The maximum values of the moments depend on the capacities of the section based
on the amount of reinforcement provided in the section.

5. The
yield lines are straight lines as they are the lines of intersection between
two planes.

__Rules
of yield lines__:

The two terms, positive and negative yield lines, are
used in the analysis to designate the yield lines for positive bending moments
having tension at the bottom and negative bending moments having tension at the
top of the slab, respectively.

The
following are the guidelines for predicting the yield lines and axes of rotation:

1. Yield
lines between two intersecting planes are straight lines.

2. Positive
yield line will be at the mid-span of one-way simply supported slabs.

3. Negative
yield lines will occur at the supports in addition to the positive yield lines
at the mid-span of one-way continuous slabs.

4. Yield
lines will occur under point loads and they will be radiating outward from the
point of application of the point loads.

5. Yield
line between two slab segments should pass through the point of intersection of
the axes of rotation of the adjacent slab segments.

6. Yield
lines should end at the boundary of the slab or at another yield line.

7. Yield
lines represent the axes of rotation.

8. Supported
edges of the slab will also act as axes of rotation. However, the fixed supports
provide constant resistance to rotation having negative yield lines at the
supported edges.
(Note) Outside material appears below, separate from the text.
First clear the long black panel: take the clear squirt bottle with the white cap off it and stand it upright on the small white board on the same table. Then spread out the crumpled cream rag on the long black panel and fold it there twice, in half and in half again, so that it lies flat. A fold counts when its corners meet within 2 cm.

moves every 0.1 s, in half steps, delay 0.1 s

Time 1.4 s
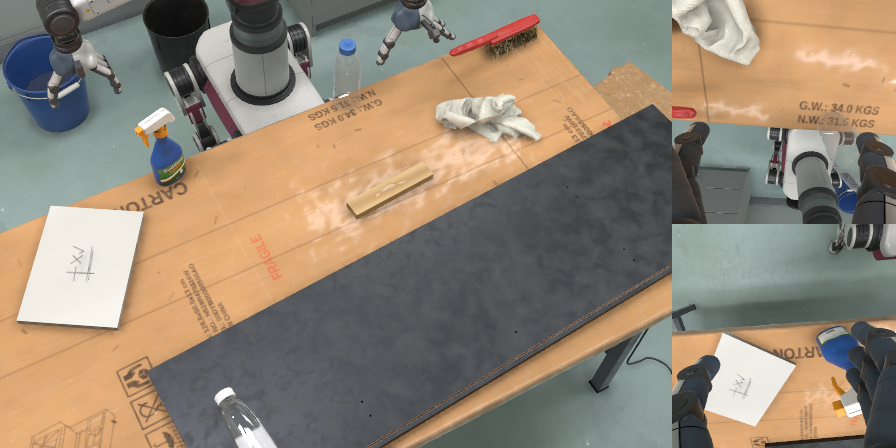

On the other hand, axes of rotation at the simply supported
edges will not provide any resistance to rotation of the segment.

Axis
of rotation will pass over any column support, if provided, whose orientation
will depend on other considerations.

Upper
and Lower Bound Theorems

According to the general theory of structural
plasticity, the collapse load of a structure lies in between the upper bound
and lower bound of the true collapse load. Therefore, the solution employing
the theory of plasticity should ensure that lower and upper bounds converge to
the unique and correct values of the collapse load.

The
statements of the two theorems applied to slabs are given below:

**(A) ****Lower
bound theorem: **The lower bound of the true collapse load is
that external load** **for which a distribution of moments can be found
satisfying the requirements of equilibrium and boundary conditions so that the
moments at any location do not exceed the yield moment.

**(B) ****Upper
bound theorem: **The upper bound of the true collapse load is
that external load** **for which the internal work done by the slab for a
small increment of displacement, assuming that moment at every plastic hinge is
equal to the yield moment and satisfying the boundary conditions, is equal to
the external work done by that external load for the same amount of small
increment of displacement.

Thus, the collapse load satisfying the lower bound
theorem is always lower than or equal to the true collapse load. On the other
hand, the collapse load satisfying the upper bound theorem is always higher
than or equal to the true collapse load.

The
yield line analysis is an upper bound method in which the predicted failure
load of a slab for given moment of resistance (capacity) may be higher than the
true value. Thus, the solution of the upper bound method (yield line analysis)
may result into unsafe design if the lowest mechanism could not be chosen.
However, it has been observed that the prediction of the most probable true mechanism
in slab is not difficult. Thus, the solution is safe and adequate in most of
the cases. However, it is always desirable to employ a lower bound method,
which is totally safe from the design point of view.

1. Virtual
work method

2. Equilibrium
method (Equilibrium of individual elements of slab along yield line)

__Virtual work method__
-Applied load causing virtual displacement is equal to internal work done or
energy dissipated in rotation along the yield lines.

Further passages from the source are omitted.